Volume 6, Number 2 - Software Quality Assurance

Characterizing Software Dependability from Multiple Stakeholders’ Perspective^*

by Patricia Costa and Ioana Rus, Fraunhofer Center for Experimental Software Engineering, Maryland

Introduction

To illustrate a method that we have developed for characterizing the dependability of a software application, we present a case study where we used this method for a web-based software tool that supports on-line mediated and structured discussions ("electronic workshops").

Dependability has long been a critical requirement for space and defense systems. Since software is embedded in more and more systems, dependability becomes a vital necessity in many other sectors of society, including national infrastructure and health care, as well as mainstream systems ranging from electronic commerce to desktops. Dependability cannot be achieved only by testing at the end of development; it has to be engineered, managed, and built in to the product throughout the entire lifecycle.

Dependability is defined by IFIP WG-10.4 as "The trustworthiness of a computing system which allows reliance to be justifiably placed on the service it delivers" [www.dependability.org]. For software there is no dependability definition universally accepted and employed. Dependability is often regarded as a set of properties such as reliability, availability, safety, fault tolerance, robustness, and security. After investigating what dependability means for different products, we concluded that dependability is a multi-attribute property, defined and measured by a set of different indicators, usually specific to a system or a class of functionally related systems. Moreover, even for the same system, different stakeholders commonly possess different definitions and requirements for dependability.

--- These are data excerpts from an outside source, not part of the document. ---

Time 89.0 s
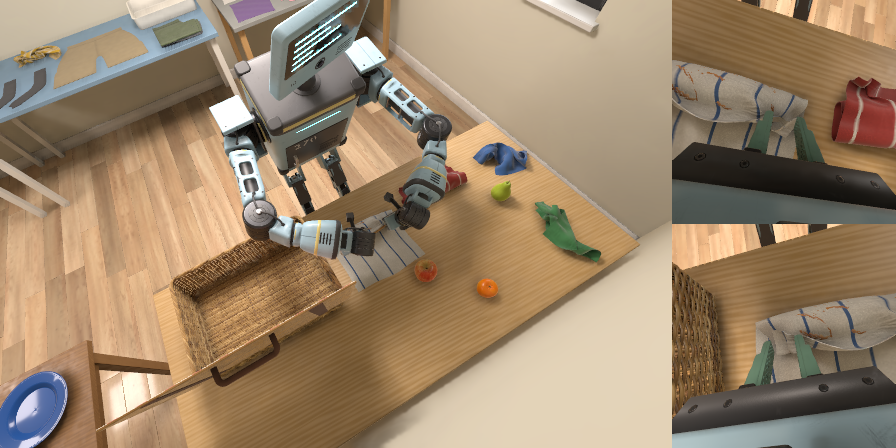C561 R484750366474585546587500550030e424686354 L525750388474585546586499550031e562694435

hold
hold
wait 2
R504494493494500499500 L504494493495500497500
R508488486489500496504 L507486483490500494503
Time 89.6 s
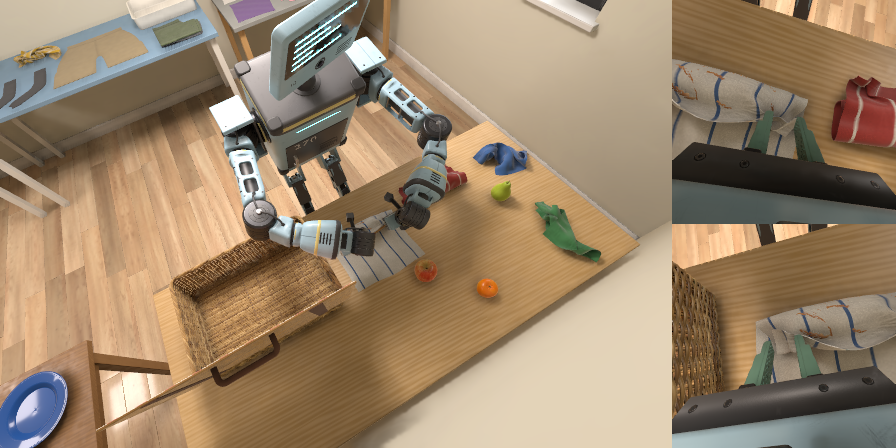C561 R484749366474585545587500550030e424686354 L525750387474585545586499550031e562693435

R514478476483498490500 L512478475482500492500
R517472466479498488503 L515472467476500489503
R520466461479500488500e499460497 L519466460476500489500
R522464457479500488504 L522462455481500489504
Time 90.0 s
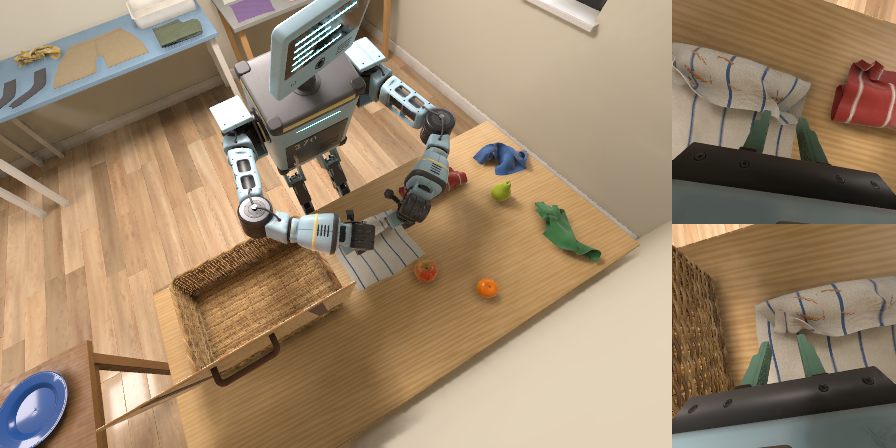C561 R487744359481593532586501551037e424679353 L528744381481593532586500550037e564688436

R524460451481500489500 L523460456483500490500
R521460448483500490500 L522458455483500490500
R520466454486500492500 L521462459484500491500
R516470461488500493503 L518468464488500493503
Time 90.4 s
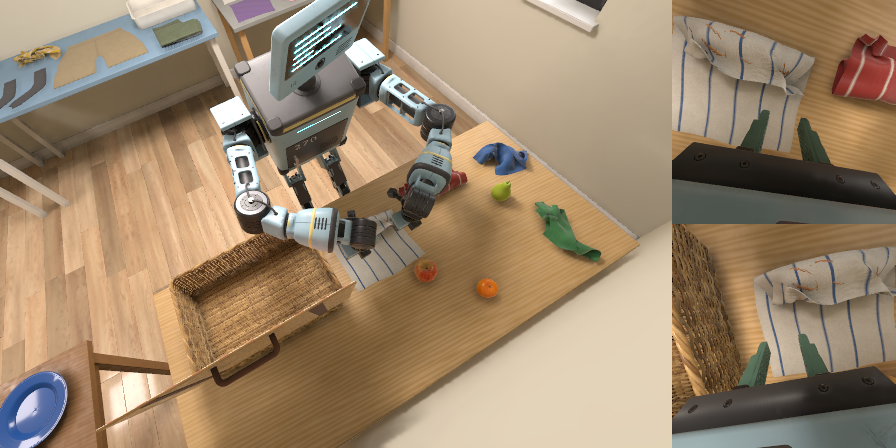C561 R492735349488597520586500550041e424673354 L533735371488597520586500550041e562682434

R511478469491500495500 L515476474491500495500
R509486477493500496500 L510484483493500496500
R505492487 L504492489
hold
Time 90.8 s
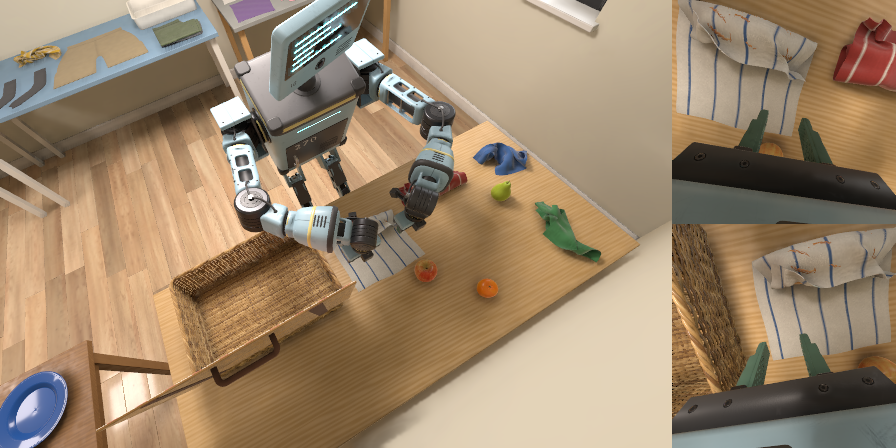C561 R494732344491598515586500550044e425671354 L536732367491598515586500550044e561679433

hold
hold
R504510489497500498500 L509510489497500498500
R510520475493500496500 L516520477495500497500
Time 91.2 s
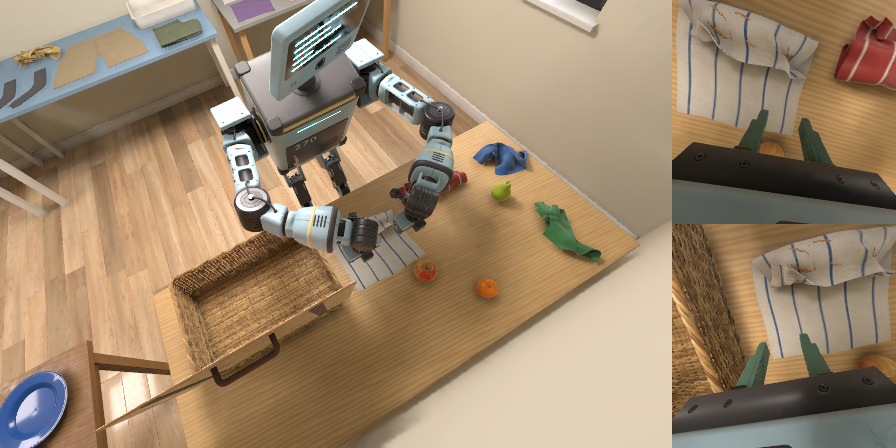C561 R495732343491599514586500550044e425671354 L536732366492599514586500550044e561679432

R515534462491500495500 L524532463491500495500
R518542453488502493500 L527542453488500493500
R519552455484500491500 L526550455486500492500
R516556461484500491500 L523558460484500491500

Along these lines, we developed a dependability methodology to characterize a software system with respect to its dependability properties. This methodology takes into account the human factor, more specifically human requirements, expectations, and perceptions of dependability. The resulting characterization can be used to establish a baseline. This baseline may then be used to:

Compare the dependability of the system at the time of the characterization with previous snapshots of the same system in order to analyze the evolution over the time of its dependability

Identify dependability attributes to be improved, and support the selection of strategies (technologies or process improvements) to achieve this goal

Assess the effect of a specific strategy, by comparing the dependability of the system before and after its application.

Dependability Characterization Methodology

Figure 1 shows a summary of the activities and artifacts of our dependability characterization methodology. The circles indicate activities and the squares indicate artifacts. We applied this methodology to one of the systems developed and used by Fraunhofer Center Maryland named "eWorkshop". The eWorkshop is a web-based chat tool for recorded, on-line, and synchronous discussions that has been in use and evolution for a few years. Different stakeholders involved in this electronic workshop process play various roles. In the rest of this paper we will use the example of the eWorkshop to describe each of the activities in Figure 1. The activity outside the main box (dependability planning, building-in and improvement) is supported, but not performed by our team.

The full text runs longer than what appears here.